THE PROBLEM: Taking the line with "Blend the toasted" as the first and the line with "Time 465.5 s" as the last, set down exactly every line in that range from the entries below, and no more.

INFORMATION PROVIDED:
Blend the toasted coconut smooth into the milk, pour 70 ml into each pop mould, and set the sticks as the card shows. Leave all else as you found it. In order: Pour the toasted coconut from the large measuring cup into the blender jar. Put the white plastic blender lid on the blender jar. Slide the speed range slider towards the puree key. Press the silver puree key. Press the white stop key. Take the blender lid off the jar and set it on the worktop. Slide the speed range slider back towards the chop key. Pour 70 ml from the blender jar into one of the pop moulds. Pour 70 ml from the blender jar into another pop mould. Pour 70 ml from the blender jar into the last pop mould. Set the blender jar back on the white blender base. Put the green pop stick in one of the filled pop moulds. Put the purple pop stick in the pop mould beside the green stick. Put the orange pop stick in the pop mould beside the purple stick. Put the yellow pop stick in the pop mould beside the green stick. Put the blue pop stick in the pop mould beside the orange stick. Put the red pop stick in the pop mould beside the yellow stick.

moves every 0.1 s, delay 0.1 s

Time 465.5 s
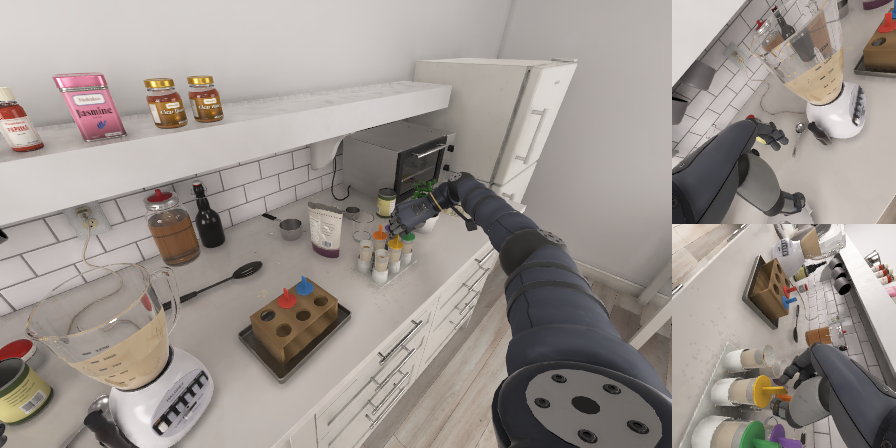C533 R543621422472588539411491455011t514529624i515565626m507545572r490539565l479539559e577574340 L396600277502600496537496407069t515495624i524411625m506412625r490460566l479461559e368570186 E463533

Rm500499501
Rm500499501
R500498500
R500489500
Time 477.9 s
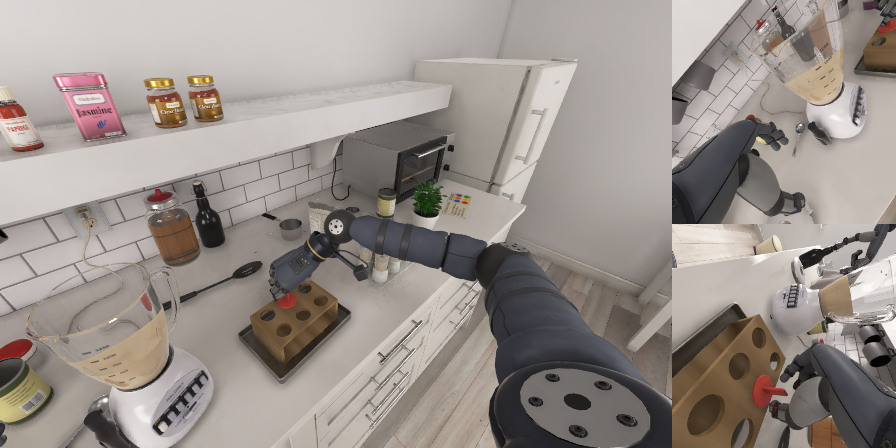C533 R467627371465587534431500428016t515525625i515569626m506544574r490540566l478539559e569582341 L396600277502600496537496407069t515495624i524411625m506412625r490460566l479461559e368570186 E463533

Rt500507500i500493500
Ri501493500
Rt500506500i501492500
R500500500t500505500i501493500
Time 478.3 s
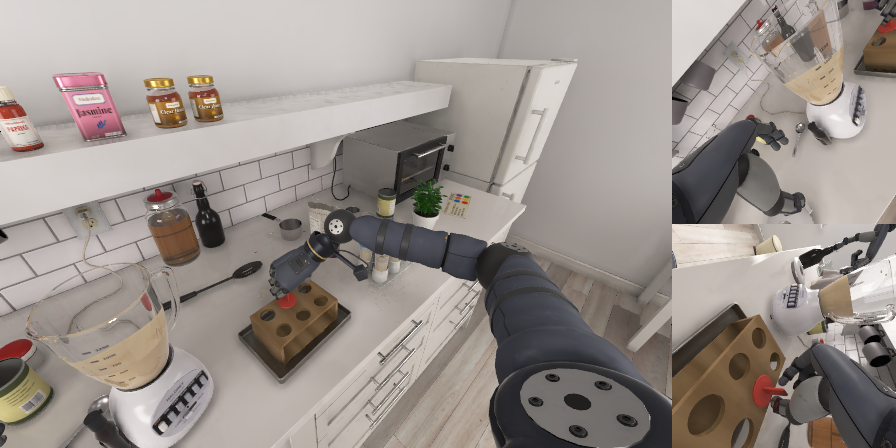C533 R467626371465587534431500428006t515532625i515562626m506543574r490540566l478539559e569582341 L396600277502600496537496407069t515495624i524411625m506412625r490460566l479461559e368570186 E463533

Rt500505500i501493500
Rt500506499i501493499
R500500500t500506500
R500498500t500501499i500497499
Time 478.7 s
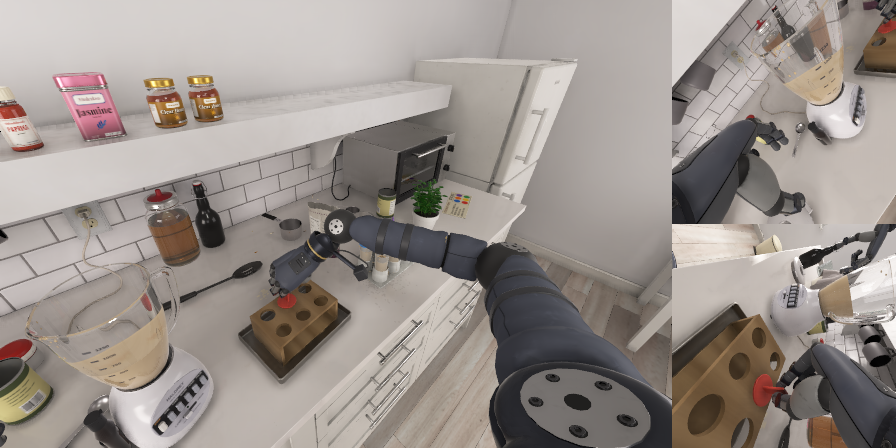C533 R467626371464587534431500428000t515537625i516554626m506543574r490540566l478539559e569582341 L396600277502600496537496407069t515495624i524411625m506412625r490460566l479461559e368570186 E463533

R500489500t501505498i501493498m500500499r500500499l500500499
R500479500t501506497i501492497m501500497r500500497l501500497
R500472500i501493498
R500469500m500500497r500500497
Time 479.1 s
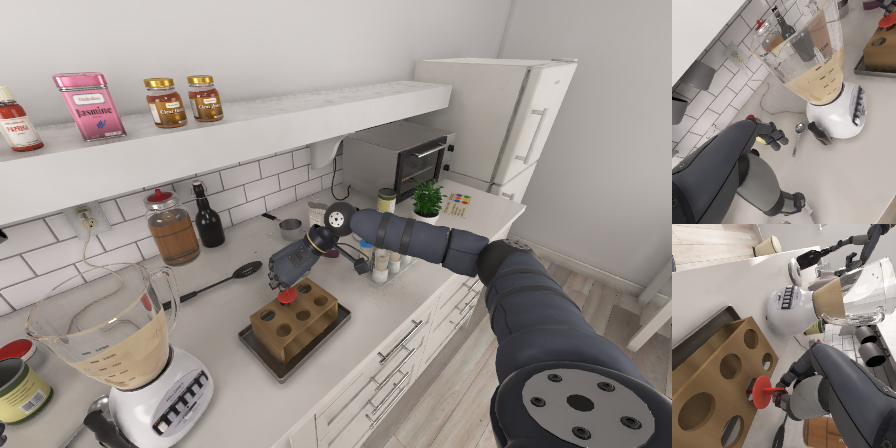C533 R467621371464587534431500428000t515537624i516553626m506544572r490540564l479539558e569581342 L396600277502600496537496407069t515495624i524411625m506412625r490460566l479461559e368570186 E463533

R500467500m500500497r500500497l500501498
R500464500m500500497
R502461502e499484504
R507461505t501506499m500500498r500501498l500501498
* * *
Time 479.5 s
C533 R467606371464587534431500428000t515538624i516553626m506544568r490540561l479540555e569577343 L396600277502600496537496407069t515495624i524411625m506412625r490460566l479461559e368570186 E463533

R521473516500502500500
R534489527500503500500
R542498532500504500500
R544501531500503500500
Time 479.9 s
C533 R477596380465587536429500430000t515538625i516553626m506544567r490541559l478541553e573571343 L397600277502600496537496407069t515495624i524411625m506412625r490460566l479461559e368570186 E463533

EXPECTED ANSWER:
Blend the toasted coconut smooth into the milk, pour 70 ml into each pop mould, and set the sticks as the card shows. Leave all else as you found it. In order: Pour the toasted coconut from the large measuring cup into the blender jar. Put the white plastic blender lid on the blender jar. Slide the speed range slider towards the puree key. Press the silver puree key. Press the white stop key. Take the blender lid off the jar and set it on the worktop. Slide the speed range slider back towards the chop key. Pour 70 ml from the blender jar into one of the pop moulds. Pour 70 ml from the blender jar into another pop mould. Pour 70 ml from the blender jar into the last pop mould. Set the blender jar back on the white blender base. Put the green pop stick in one of the filled pop moulds. Put the purple pop stick in the pop mould beside the green stick. Put the orange pop stick in the pop mould beside the purple stick. Put the yellow pop stick in the pop mould beside the green stick. Put the blue pop stick in the pop mould beside the orange stick. Put the red pop stick in the pop mould beside the yellow stick.

moves every 0.1 s, delay 0.1 s

Time 465.5 s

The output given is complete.